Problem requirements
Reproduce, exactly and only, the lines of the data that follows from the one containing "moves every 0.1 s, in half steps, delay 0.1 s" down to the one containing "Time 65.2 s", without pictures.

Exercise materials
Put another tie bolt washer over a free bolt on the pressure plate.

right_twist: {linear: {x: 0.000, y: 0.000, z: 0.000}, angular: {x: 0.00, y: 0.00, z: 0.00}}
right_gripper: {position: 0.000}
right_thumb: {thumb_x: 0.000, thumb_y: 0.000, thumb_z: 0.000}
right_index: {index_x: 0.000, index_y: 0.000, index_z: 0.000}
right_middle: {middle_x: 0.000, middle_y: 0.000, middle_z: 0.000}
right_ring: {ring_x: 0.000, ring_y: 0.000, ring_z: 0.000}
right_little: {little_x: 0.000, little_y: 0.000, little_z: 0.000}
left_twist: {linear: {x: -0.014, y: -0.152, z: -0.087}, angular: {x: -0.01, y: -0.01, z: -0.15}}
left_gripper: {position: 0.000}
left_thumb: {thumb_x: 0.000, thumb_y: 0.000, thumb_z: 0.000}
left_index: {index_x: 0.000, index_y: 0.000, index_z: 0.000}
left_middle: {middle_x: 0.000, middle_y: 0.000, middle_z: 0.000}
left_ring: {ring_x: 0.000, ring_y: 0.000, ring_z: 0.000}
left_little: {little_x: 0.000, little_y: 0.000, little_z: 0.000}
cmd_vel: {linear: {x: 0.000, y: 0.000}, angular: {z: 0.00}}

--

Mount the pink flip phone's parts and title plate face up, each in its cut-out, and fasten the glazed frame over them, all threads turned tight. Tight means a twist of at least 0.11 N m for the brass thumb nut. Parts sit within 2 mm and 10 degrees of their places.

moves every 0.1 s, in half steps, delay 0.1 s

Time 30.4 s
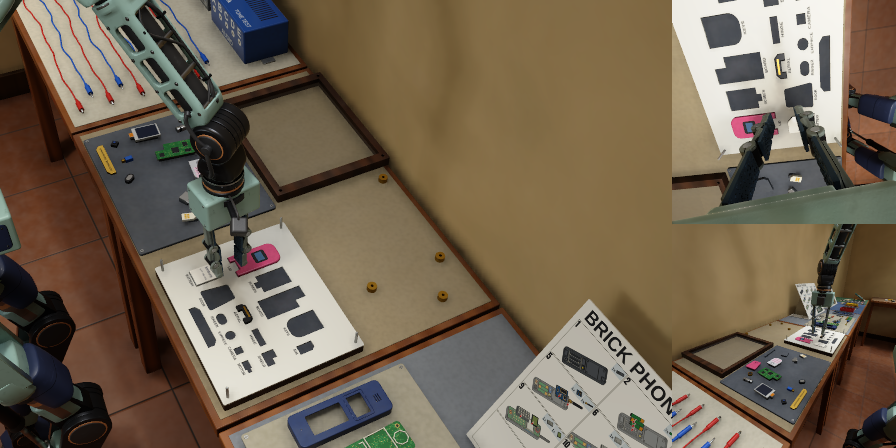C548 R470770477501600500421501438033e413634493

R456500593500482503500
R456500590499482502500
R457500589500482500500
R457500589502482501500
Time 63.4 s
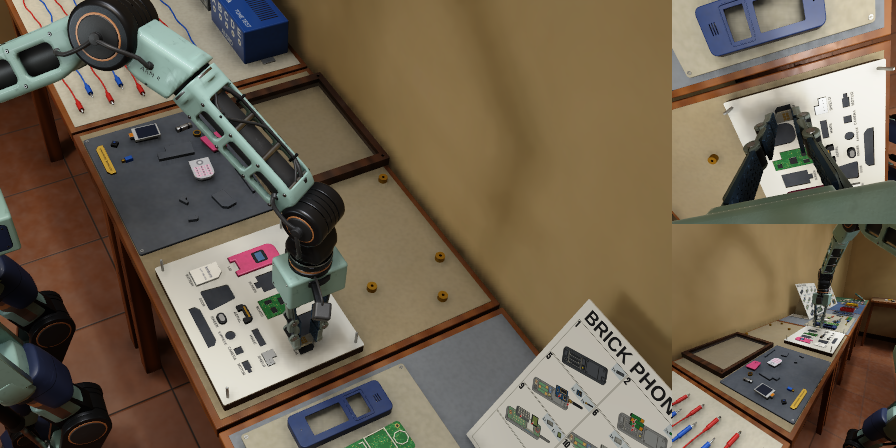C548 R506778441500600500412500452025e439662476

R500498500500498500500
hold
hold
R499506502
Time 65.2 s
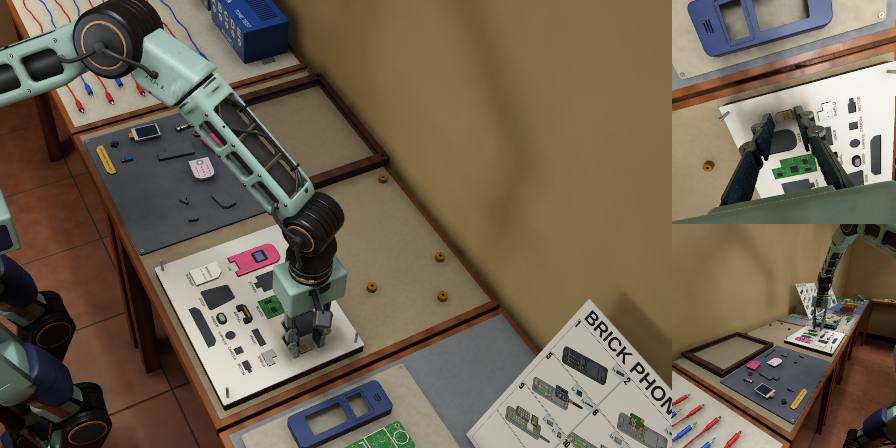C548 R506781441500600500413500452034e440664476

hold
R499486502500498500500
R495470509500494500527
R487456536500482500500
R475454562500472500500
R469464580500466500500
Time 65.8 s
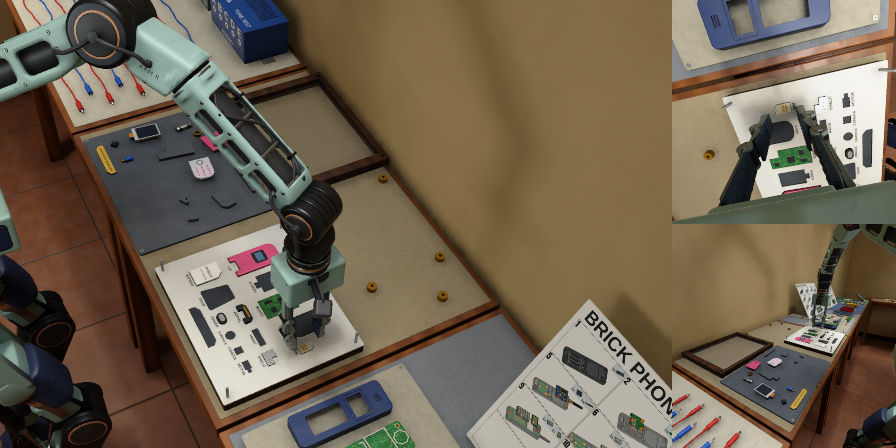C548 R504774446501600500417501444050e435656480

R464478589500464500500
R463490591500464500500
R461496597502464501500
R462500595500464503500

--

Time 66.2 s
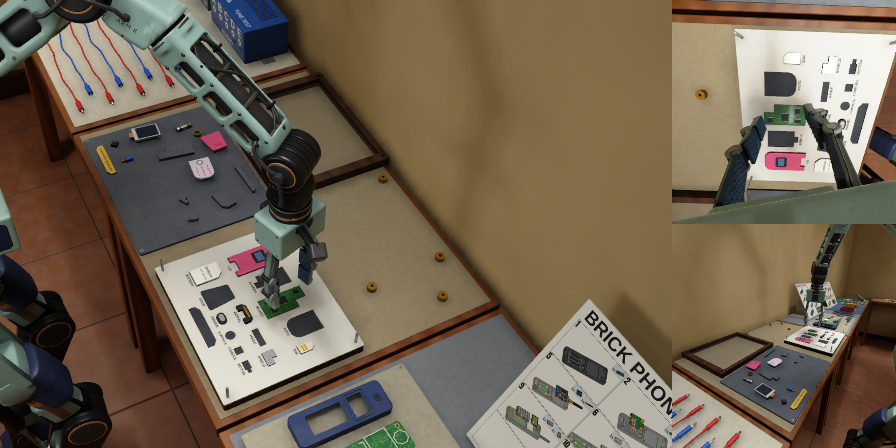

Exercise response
moves every 0.1 s, in half steps, delay 0.1 s

Time 30.4 s
C548 R470770477501600500421501438033e413634493

R456500593500482503500
R456500590499482502500
R457500589500482500500
R457500589502482501500
Time 63.4 s
C548 R506778441500600500412500452025e439662476

R500498500500498500500
hold
hold
R499506502
Time 65.2 s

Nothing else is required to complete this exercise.